The Indego, as designed and manufactured, meets the Specified in 21 CFR 890.3480, and is determined to be substantially equivalent to the referenced predicate device.
§ 890.3480 Powered lower extremity exoskeleton.
(a)
Identification. A powered lower extremity exoskeleton is a prescription device that is composed of an external, powered, motorized orthosis that is placed over a person's paralyzed or weakened limbs for medical purposes.(b)
Classification. Class II (special controls). The special controls for this device are:(1) Elements of the device materials that may contact the patient must be demonstrated to be biocompatible.
(2) Appropriate analysis/testing must validate electromagnetic compatibility/interference (EMC/EMI), electrical safety, thermal safety, mechanical safety, battery performance and safety, and wireless performance, if applicable.
(3) Appropriate software verification, validation, and hazard analysis must be performed.
(4) Design characteristics must ensure geometry and materials composition are consistent with intended use.
(5) Non-clinical performance testing must demonstrate that the device performs as intended under anticipated conditions of use. Performance testing must include:
(i) Mechanical bench testing (including durability testing) to demonstrate that the device will withstand forces, conditions, and environments encountered during use;
(ii) Simulated use testing (
i.e., cyclic loading testing) to demonstrate performance of device commands and safeguard under worst case conditions and after durability testing;(iii) Verification and validation of manual override controls are necessary, if present;
(iv) The accuracy of device features and safeguards; and
(v) Device functionality in terms of flame retardant materials, liquid/particle ingress prevention, sensor and actuator performance, and motor performance.

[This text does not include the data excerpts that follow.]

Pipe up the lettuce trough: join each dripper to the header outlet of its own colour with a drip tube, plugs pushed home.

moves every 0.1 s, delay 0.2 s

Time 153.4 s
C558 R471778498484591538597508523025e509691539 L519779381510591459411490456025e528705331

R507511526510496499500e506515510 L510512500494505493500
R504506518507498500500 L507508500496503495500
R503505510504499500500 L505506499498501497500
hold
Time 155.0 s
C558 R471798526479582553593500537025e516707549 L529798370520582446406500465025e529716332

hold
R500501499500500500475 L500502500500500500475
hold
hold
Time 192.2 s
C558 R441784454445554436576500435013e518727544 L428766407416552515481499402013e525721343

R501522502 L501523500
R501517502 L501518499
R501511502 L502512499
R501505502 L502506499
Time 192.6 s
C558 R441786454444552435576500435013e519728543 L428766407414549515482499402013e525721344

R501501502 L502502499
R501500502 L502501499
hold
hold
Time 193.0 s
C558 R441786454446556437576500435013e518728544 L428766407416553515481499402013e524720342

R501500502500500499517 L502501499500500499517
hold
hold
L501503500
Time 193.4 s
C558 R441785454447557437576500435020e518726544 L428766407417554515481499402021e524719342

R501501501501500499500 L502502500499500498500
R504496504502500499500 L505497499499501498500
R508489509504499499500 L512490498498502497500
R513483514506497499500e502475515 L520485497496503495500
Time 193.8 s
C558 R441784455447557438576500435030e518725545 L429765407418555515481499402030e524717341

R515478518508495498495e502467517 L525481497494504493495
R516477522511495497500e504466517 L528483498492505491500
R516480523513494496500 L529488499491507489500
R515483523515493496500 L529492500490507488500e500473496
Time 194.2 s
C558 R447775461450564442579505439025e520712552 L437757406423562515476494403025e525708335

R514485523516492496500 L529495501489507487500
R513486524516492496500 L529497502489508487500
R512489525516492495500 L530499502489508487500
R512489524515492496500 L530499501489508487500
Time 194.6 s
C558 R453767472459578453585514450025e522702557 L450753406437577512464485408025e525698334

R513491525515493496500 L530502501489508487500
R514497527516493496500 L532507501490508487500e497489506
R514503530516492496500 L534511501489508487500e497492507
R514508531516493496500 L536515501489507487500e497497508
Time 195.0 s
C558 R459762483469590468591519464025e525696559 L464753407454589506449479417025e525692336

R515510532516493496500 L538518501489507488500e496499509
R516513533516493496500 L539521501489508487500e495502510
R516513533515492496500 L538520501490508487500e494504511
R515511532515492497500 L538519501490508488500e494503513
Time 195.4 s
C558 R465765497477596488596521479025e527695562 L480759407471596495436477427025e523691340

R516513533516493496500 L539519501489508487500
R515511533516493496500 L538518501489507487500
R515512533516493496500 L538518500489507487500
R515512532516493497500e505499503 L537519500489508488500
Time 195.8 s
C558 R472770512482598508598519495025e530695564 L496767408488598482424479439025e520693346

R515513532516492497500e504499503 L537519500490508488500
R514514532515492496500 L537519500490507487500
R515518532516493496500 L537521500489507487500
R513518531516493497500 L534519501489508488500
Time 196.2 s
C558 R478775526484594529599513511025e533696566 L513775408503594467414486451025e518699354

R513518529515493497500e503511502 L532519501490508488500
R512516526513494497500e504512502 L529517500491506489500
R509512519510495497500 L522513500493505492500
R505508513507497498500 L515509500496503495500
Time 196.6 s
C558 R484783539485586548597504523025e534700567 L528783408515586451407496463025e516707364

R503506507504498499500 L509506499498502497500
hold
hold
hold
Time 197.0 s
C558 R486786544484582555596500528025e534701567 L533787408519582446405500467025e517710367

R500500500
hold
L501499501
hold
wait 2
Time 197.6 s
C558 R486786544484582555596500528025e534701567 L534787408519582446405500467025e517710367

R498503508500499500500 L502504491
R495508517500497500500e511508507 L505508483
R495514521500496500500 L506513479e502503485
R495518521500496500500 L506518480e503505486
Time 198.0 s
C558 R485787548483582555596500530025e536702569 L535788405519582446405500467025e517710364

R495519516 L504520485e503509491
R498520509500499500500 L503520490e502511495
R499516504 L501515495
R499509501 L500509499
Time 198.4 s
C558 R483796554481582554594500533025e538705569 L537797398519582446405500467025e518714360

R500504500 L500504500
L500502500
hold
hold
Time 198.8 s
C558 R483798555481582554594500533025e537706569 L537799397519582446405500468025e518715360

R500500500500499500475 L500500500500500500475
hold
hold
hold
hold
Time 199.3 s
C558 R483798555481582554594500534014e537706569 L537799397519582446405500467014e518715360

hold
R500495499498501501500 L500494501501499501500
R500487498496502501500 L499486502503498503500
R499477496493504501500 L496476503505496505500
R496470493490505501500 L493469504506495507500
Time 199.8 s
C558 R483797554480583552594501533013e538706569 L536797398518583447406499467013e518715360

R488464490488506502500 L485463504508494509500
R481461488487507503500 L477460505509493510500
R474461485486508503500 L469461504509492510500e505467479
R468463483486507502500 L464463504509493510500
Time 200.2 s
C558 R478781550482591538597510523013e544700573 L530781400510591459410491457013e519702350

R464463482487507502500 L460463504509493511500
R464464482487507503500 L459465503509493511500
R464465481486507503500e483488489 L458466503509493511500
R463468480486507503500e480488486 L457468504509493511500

(6) Clinical testing must demonstrate a reasonable assurance of safe and effective use and capture any adverse events observed during clinical use when used under the proposed conditions of use, which must include considerations for:
(i) Level of supervision necessary, and
(ii) Environment of use (
e.g., indoors and/or outdoors) including obstacles and terrain representative of the intended use environment.(7) A training program must be included with sufficient educational elements so that upon completion of training program, the clinician, user, and companion can:
(i) Identify the safe environments for device use,
(ii) Use all safety features of device, and
(iii) Operate the device in simulated or actual use environments representative of indicated environments and use.
(8) Labeling for the Physician and User must include the following:
(i) Appropriate instructions, warning, cautions, limitations, and information related to the necessary safeguards of the device, including warning against activities and environments that may put the user at greater risk.
(ii) Specific instructions and the clinical training needed for the safe use of the device, which includes:
(A) Instructions on assembling the device in all available configurations;
(B) Instructions on fitting the patient;
(C) Instructions and explanations of all available programs and how to program the device;
(D) Instructions and explanation of all controls, input, and outputs;
(E) Instructions on all available modes or states of the device;
(F) Instructions on all safety features of the device; and
(G) Instructions for properly maintaining the device.
(iii) Information on the patient population for which the device has been demonstrated to have a reasonable assurance of safety and effectiveness.
(iv) Pertinent non-clinical testing information (
e.g., EMC, battery longevity).(v) A detailed summary of the clinical testing including:
(A) Adverse events encountered under use conditions,
(B) Summary of study outcomes and endpoints, and
(C) Information pertinent to use of the device including the conditions under which the device was studied (
e.g., level of supervision or assistance, and environment of use (e.g., indoors and/or outdoors) including obstacles and terrain).